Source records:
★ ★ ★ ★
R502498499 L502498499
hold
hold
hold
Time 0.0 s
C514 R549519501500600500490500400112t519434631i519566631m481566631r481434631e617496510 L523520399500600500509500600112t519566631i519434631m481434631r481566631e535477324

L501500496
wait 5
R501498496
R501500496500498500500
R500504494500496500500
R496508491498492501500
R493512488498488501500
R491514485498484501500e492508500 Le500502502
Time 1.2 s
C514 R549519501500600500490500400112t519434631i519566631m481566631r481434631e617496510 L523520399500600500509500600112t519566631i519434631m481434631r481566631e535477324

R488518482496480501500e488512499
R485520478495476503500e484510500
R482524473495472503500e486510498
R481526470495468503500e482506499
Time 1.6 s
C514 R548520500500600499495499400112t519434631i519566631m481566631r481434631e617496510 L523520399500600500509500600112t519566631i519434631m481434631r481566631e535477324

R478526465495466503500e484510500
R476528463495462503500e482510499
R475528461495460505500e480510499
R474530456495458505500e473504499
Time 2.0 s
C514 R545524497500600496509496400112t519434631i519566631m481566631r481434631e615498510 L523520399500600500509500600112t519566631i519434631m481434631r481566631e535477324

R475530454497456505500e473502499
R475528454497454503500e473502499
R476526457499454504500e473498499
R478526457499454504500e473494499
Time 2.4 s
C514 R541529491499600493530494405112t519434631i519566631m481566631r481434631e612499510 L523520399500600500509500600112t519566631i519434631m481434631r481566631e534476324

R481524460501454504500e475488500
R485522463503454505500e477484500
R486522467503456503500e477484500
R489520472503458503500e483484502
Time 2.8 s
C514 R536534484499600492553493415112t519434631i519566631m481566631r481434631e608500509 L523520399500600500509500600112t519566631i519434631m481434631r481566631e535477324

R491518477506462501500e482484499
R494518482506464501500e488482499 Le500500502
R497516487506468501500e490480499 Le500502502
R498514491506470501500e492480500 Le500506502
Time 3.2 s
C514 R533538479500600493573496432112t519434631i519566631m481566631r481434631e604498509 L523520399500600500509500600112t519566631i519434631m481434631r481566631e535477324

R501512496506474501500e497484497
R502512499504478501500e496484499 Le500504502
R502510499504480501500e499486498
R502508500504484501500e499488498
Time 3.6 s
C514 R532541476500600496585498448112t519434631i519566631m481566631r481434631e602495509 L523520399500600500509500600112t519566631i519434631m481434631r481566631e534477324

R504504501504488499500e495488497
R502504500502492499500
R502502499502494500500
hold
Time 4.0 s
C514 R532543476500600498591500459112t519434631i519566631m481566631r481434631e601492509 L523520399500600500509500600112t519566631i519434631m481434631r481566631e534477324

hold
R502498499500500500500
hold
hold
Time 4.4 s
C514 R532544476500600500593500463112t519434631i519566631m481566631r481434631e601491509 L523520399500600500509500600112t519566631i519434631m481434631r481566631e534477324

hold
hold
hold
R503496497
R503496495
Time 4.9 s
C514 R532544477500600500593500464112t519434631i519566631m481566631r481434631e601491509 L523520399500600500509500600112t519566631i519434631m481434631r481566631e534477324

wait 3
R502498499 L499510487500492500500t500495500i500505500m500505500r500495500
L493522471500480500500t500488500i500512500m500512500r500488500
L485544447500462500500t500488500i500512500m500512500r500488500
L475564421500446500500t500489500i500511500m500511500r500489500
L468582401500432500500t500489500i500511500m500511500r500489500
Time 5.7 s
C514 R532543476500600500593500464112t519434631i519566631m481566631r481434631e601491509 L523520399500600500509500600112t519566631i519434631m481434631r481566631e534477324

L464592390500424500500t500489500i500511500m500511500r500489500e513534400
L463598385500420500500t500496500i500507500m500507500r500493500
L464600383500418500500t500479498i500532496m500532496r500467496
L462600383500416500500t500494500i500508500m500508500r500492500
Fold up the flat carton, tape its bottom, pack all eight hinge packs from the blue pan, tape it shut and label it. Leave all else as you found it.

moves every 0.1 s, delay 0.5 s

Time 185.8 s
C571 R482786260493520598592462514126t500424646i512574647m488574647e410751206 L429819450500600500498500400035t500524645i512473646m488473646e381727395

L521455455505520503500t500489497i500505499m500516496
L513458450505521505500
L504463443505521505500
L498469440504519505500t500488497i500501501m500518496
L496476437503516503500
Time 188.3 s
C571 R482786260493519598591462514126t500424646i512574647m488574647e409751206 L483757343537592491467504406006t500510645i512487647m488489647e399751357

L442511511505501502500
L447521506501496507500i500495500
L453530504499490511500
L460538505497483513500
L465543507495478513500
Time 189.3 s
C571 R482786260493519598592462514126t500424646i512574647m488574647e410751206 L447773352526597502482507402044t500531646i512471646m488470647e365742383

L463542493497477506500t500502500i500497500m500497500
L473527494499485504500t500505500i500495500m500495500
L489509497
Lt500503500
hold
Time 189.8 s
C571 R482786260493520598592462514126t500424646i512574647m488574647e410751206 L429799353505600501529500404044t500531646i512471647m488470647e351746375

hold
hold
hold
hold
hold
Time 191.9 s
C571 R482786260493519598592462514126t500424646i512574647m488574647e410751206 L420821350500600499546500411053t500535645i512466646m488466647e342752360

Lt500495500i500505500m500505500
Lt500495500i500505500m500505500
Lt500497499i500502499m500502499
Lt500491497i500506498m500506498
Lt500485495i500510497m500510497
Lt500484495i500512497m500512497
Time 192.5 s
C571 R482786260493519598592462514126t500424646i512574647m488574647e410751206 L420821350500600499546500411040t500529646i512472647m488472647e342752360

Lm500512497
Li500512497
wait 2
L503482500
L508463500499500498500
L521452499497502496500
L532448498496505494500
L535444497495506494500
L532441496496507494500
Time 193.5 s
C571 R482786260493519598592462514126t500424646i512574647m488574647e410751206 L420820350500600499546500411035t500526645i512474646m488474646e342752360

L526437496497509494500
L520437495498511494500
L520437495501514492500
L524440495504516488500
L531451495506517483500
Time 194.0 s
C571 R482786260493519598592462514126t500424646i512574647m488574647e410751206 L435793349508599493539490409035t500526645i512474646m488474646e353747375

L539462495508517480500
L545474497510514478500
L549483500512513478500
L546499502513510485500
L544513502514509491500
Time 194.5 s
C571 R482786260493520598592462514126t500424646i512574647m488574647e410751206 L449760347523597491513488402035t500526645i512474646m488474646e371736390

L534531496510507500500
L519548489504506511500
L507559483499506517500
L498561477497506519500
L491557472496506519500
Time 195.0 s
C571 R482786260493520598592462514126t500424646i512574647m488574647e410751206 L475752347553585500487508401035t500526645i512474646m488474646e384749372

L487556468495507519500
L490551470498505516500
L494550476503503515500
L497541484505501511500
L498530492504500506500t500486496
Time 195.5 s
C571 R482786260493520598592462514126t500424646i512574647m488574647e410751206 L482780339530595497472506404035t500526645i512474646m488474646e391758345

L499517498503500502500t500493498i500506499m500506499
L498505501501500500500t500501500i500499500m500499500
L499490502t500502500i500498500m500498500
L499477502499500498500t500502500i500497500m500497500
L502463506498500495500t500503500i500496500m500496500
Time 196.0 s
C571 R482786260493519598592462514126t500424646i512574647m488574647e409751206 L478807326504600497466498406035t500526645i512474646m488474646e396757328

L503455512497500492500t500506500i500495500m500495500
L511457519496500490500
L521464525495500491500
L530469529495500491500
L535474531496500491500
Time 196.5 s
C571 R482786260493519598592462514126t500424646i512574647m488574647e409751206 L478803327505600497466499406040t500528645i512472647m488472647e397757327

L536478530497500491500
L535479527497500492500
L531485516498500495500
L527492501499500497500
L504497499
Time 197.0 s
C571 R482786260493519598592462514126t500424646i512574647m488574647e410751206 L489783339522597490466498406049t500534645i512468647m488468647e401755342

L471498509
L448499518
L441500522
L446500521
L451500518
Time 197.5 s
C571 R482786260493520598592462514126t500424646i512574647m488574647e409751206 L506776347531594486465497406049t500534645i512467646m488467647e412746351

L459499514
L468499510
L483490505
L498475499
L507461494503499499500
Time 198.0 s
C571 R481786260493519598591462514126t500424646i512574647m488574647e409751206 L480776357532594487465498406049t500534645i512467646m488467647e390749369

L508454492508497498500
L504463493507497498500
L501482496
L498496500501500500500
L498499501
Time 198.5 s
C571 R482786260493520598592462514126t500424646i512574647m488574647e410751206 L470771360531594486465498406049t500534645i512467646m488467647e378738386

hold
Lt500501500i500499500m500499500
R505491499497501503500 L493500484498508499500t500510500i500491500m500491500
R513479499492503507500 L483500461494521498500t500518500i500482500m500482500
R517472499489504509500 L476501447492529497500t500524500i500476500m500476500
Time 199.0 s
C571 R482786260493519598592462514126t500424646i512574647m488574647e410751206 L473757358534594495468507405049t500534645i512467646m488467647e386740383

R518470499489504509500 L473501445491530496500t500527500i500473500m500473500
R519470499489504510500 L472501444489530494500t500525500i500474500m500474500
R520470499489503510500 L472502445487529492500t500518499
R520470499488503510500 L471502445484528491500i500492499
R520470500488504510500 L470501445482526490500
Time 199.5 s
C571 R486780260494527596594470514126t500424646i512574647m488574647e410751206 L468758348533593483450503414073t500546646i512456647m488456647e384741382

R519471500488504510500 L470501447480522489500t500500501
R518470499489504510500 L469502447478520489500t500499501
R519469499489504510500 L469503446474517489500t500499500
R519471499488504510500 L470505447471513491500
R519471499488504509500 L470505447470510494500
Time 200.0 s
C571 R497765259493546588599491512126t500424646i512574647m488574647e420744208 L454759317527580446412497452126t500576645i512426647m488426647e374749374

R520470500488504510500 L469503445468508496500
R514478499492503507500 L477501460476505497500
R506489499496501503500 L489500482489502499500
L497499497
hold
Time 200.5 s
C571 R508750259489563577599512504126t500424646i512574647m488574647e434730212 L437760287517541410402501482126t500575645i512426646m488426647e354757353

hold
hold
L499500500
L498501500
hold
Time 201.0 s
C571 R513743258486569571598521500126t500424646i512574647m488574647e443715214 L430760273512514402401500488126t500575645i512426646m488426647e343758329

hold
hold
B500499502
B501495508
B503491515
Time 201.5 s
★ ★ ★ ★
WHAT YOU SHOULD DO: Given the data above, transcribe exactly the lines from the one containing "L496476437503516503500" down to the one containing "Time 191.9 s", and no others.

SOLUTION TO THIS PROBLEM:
L496476437503516503500
Time 188.3 s
C571 R482786260493519598591462514126t500424646i512574647m488574647e409751206 L483757343537592491467504406006t500510645i512487647m488489647e399751357

L442511511505501502500
L447521506501496507500i500495500
L453530504499490511500
L460538505497483513500
L465543507495478513500
Time 189.3 s
C571 R482786260493519598592462514126t500424646i512574647m488574647e410751206 L447773352526597502482507402044t500531646i512471646m488470647e365742383

L463542493497477506500t500502500i500497500m500497500
L473527494499485504500t500505500i500495500m500495500
L489509497
Lt500503500
hold
Time 189.8 s
C571 R482786260493520598592462514126t500424646i512574647m488574647e410751206 L429799353505600501529500404044t500531646i512471647m488470647e351746375

hold
hold
hold
hold
hold
Time 191.9 s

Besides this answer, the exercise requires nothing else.